Maximilian Thiel
Ab 17. Juli 2014
Nach einer Reihe von künstlerischen Projekten mit Fotografie, Wandzeichnung und Wandmalerei werden nun in der Kunst-Station im Hauptbahnhof Wolfsburg zwei monumentale Wandschnitte des jungen Berliner Künstlers Maximilian Thiel unter dem Titel „Mausoleum II 2014 Petrograffiti“ zu sehen sein.

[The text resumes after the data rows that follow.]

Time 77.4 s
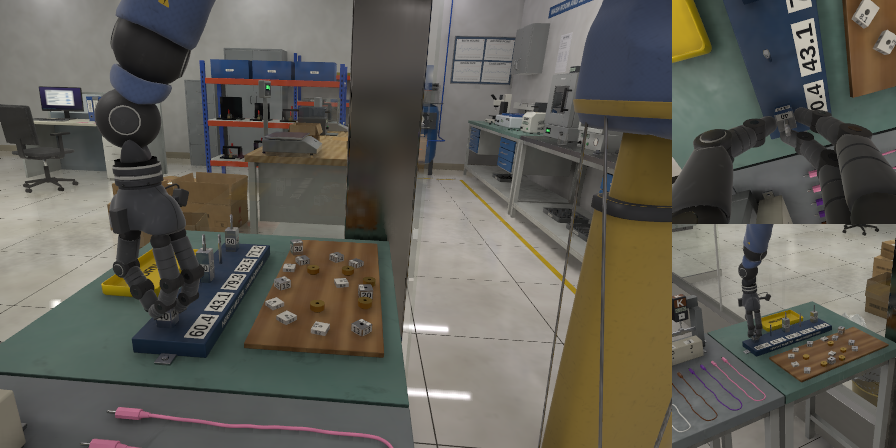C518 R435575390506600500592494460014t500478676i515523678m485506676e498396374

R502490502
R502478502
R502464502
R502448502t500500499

Von traditionellen Drucktechniken, wie beispielsweise dem Kupferstich oder der Kaltnadelradierung abgeleitet, entwickelte der Künstler diese druckgrafischen Verfahren weiter und überträgt diese nun auf das raumgreifende Medium der Wand. In einem intensiven Arbeitsprozess sind im Hauptbahnhof Wolfsburg so zwei opulente Wandradierungen entstanden, die in einem antagonistischen Dialog zu der minimalistischen Bodenarbeit von Daniel Buren stehen.
Hatte Albrecht Dürer im 16. Jahrhundert noch Zeichenstift und Kaltnadel als Werkzeuge gebraucht, mit deren Hilfe es galt, wie mit einem Seziermesser, jedes feinste und noch so kleine Detail der Wirklichkeit herauszuarbeiten und freizulegen, so greift der 1984 in Berlin geborene Maximilian Thiel, der in Berlin und Mexiko lebt und arbeitet, heute zu maschinellen Trenn- und Winkelschleifern, Rund- und Flachraspeln sowie unterschiedlichen Stech- und Schneidewerkzeugen. Mit diesen ritzt und sticht, feilt und schleift der Künstler in die Wände des Wartebereichs des Hauptbahnhofs. Dabei schreibt sich Maximilian Thiel nicht nur zeitlich und physisch in diesen Raum ein. Zugleich legt er in diesem Prozess - Schicht um Schicht - des zuvor mühevoll aufgetragenen farbigen Gipsmateriales wieder frei.
Dieser originäre Prozess der Bildfindung, der bei Maximilian Thiel ein hohes Maß an Gegenständlichkeit bzw. Wiedererkennbarkeit aufweist und mit unterschiedlichen Spielarten der Figuration spielt, zielt indes nicht primär auf die künstlerische Darstellung des Realen oder Wirklichen. Vielmehr interessiert den Künstler das Untergründige, das Verborgene: all das, was sich unter der wahrnehmbaren Oberfläche des Sichtbaren bewegt und in alten Riten, traditionellen Ritualen sowie überlieferten Mythen wieder zutage tritt, seinen Ausdruck sucht und in neuen Formen wieder in Erscheinung tritt.
Im Jahr 2012 nutzte der Künstler die Möglichkeit mit Restauratoren der UNAM (Nationale Autonome Universität von Mexiko) die Wandmalerei von Bonampak, eine der wichtigsten Kultstätte der Maya in Chiapas an der Grenze zu Guatemala, zu besichtigen und zu studieren. Vor dem Hintergrund der intensiven, künstlerischen Auseinandersetzung mit dieser traditionellen Formsprache, der Verschmelzung von Geschichte und Gegenwart in dem Schlüsselmedium der zeitgenössischen Wandmalerei in Mexiko und den hieraus resultierenden Fragen zur eigenen Identität in einem fremden Kulturkreis, sind die Wandschnitte von Maximilian Thiel am Hauptbahnhof Wolfsburg entstanden und zu sehen.